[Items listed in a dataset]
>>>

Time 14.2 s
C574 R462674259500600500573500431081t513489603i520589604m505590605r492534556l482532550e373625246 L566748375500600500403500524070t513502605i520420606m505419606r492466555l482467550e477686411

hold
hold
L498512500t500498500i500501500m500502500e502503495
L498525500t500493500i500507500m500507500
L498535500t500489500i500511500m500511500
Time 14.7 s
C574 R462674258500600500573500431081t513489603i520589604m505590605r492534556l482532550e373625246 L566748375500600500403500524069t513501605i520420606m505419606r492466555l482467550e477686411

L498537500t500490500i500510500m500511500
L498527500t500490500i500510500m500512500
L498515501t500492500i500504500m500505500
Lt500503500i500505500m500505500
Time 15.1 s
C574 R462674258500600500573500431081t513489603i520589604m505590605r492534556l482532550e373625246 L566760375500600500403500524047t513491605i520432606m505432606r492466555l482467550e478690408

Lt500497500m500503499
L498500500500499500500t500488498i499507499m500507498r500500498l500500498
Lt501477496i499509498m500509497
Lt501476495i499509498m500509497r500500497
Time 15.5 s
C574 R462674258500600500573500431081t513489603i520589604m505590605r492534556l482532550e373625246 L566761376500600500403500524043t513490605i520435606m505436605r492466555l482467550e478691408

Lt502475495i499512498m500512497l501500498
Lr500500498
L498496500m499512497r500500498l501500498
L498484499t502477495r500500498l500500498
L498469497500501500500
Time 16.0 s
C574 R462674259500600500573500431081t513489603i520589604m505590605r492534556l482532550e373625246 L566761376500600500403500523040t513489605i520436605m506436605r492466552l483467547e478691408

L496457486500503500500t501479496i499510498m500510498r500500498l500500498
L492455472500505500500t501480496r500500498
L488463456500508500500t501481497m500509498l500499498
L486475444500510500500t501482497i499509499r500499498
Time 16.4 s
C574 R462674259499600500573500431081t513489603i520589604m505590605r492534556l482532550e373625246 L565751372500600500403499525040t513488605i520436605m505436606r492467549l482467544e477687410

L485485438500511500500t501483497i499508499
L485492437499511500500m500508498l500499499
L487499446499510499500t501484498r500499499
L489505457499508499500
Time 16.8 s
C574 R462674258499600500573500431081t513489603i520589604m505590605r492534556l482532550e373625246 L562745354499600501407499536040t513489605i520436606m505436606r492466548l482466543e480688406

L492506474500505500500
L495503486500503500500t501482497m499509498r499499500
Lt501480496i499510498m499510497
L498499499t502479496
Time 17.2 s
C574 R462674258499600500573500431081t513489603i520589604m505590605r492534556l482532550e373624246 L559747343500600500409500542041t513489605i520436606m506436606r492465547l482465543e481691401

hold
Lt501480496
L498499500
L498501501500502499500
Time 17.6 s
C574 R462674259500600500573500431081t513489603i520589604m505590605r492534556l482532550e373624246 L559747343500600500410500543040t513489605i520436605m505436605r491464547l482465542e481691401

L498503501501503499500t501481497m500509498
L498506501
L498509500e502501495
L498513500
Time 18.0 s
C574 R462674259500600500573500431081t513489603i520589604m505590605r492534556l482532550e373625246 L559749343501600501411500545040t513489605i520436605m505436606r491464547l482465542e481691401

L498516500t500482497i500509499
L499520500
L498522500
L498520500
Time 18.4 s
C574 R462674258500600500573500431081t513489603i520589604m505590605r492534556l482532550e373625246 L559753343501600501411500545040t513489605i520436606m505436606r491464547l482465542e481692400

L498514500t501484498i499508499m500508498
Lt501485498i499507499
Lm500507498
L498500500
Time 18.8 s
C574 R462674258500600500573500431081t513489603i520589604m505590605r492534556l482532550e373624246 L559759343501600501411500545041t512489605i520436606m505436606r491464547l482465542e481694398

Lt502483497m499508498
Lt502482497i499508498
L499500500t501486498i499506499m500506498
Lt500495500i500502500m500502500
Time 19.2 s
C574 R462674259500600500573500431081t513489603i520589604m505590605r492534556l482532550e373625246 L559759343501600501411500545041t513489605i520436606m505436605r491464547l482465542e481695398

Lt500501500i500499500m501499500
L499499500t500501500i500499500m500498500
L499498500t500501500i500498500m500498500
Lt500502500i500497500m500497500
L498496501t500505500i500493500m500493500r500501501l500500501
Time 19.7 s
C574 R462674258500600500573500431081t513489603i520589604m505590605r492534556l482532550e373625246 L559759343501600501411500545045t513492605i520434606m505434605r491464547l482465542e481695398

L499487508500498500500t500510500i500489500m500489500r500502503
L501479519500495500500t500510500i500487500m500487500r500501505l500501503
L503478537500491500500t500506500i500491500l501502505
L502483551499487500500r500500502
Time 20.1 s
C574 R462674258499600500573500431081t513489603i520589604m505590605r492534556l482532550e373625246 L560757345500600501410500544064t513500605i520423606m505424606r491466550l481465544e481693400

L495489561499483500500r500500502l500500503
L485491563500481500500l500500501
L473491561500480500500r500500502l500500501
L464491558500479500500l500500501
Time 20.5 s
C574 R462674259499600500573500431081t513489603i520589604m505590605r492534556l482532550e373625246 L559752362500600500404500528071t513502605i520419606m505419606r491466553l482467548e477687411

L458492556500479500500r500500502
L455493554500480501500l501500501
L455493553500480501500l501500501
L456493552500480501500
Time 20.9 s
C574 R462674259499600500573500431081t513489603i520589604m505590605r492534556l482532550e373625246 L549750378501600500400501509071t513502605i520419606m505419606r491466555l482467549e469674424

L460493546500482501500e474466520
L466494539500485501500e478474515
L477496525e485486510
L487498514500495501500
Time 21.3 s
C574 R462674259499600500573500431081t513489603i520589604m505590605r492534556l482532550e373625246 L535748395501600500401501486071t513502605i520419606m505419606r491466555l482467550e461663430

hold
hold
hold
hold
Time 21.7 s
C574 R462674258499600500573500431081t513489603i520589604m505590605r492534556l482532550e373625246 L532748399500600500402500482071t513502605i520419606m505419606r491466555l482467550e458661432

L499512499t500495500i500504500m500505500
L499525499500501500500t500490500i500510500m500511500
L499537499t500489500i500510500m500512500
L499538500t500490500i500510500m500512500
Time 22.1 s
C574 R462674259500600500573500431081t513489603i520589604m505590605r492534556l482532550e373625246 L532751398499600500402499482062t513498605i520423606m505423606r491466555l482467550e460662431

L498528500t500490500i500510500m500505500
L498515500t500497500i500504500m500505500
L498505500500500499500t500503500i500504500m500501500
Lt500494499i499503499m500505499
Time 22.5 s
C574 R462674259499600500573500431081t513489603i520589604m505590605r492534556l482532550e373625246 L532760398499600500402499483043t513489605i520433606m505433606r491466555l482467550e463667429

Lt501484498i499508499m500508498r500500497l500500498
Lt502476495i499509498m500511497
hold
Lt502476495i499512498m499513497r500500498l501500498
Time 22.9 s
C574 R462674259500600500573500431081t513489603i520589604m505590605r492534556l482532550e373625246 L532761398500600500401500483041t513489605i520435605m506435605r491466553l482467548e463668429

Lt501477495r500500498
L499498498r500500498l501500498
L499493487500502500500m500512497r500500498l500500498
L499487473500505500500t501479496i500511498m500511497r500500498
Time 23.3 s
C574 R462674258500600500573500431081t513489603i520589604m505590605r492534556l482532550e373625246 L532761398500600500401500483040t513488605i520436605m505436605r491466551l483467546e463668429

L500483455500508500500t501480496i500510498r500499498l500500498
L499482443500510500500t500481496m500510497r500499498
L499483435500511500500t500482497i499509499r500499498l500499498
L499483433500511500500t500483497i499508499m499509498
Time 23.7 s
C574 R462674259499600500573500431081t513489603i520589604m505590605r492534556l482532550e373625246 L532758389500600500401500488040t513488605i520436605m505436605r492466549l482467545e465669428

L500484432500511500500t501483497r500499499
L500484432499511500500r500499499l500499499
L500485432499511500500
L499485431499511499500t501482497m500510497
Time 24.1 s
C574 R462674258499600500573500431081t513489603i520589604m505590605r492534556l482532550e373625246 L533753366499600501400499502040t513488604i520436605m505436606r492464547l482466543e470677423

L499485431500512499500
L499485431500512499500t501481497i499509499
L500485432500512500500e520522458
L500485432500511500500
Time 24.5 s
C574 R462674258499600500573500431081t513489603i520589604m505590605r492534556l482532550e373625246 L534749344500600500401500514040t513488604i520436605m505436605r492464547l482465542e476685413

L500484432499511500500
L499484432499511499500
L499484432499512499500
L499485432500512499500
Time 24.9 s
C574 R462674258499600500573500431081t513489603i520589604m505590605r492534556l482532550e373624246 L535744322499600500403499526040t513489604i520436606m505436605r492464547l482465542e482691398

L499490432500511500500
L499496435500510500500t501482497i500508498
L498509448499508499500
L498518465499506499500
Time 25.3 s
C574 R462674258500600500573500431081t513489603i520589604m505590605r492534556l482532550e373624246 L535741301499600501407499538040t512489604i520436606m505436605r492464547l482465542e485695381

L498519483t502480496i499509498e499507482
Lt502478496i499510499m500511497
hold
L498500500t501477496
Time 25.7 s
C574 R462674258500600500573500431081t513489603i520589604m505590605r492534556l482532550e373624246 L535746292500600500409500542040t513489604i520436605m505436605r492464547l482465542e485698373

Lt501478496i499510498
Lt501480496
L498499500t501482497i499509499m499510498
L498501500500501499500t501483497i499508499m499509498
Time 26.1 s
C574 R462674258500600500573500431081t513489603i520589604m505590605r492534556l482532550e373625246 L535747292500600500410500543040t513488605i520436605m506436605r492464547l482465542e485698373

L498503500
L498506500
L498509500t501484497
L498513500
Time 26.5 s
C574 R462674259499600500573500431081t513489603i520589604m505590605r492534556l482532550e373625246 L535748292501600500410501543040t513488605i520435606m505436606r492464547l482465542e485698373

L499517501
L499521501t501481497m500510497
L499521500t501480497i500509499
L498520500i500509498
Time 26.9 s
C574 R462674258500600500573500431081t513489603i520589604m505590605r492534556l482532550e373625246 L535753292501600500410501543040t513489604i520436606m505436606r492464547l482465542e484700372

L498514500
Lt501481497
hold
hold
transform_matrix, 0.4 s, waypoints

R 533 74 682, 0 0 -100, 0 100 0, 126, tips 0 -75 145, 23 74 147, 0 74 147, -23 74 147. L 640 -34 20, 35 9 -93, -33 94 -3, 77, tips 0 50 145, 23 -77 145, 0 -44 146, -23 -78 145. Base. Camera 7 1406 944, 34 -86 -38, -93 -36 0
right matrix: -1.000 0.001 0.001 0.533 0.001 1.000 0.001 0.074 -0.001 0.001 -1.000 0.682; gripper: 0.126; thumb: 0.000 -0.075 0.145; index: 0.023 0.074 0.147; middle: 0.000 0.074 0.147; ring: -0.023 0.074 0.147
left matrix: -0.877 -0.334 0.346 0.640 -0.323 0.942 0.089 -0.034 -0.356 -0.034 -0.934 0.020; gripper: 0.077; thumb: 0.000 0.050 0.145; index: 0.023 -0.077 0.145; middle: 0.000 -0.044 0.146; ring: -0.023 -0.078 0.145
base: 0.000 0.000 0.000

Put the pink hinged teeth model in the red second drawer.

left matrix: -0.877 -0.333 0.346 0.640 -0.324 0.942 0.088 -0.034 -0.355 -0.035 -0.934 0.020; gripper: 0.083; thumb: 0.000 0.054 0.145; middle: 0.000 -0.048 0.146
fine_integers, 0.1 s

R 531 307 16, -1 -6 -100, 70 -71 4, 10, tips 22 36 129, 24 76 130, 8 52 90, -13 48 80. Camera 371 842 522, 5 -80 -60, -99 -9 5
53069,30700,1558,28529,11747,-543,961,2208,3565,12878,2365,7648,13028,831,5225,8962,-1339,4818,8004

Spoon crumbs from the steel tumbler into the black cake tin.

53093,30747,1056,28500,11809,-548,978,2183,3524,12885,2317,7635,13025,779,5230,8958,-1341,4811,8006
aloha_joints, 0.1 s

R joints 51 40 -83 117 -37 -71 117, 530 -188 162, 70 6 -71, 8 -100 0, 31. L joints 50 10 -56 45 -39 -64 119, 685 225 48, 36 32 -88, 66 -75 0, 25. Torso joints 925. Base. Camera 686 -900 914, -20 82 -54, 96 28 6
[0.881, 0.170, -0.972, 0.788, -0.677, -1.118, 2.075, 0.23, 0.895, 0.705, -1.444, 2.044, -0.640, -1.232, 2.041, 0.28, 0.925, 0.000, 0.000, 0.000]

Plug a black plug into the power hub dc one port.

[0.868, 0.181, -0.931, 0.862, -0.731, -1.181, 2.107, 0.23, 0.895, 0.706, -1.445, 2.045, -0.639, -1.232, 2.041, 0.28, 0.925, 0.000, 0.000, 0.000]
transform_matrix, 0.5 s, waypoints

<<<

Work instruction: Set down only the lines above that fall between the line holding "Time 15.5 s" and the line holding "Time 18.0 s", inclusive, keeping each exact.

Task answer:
Time 15.5 s
C574 R462674258500600500573500431081t513489603i520589604m505590605r492534556l482532550e373625246 L566761376500600500403500524043t513490605i520435606m505436605r492466555l482467550e478691408

Lt502475495i499512498m500512497l501500498
Lr500500498
L498496500m499512497r500500498l501500498
L498484499t502477495r500500498l500500498
L498469497500501500500
Time 16.0 s
C574 R462674259500600500573500431081t513489603i520589604m505590605r492534556l482532550e373625246 L566761376500600500403500523040t513489605i520436605m506436605r492466552l483467547e478691408

L496457486500503500500t501479496i499510498m500510498r500500498l500500498
L492455472500505500500t501480496r500500498
L488463456500508500500t501481497m500509498l500499498
L486475444500510500500t501482497i499509499r500499498
Time 16.4 s
C574 R462674259499600500573500431081t513489603i520589604m505590605r492534556l482532550e373625246 L565751372500600500403499525040t513488605i520436605m505436606r492467549l482467544e477687410

L485485438500511500500t501483497i499508499
L485492437499511500500m500508498l500499499
L487499446499510499500t501484498r500499499
L489505457499508499500
Time 16.8 s
C574 R462674258499600500573500431081t513489603i520589604m505590605r492534556l482532550e373625246 L562745354499600501407499536040t513489605i520436606m505436606r492466548l482466543e480688406

L492506474500505500500
L495503486500503500500t501482497m499509498r499499500
Lt501480496i499510498m499510497
L498499499t502479496
Time 17.2 s
C574 R462674258499600500573500431081t513489603i520589604m505590605r492534556l482532550e373624246 L559747343500600500409500542041t513489605i520436606m506436606r492465547l482465543e481691401

hold
Lt501480496
L498499500
L498501501500502499500
Time 17.6 s
C574 R462674259500600500573500431081t513489603i520589604m505590605r492534556l482532550e373624246 L559747343500600500410500543040t513489605i520436605m505436605r491464547l482465542e481691401

L498503501501503499500t501481497m500509498
L498506501
L498509500e502501495
L498513500
Time 18.0 s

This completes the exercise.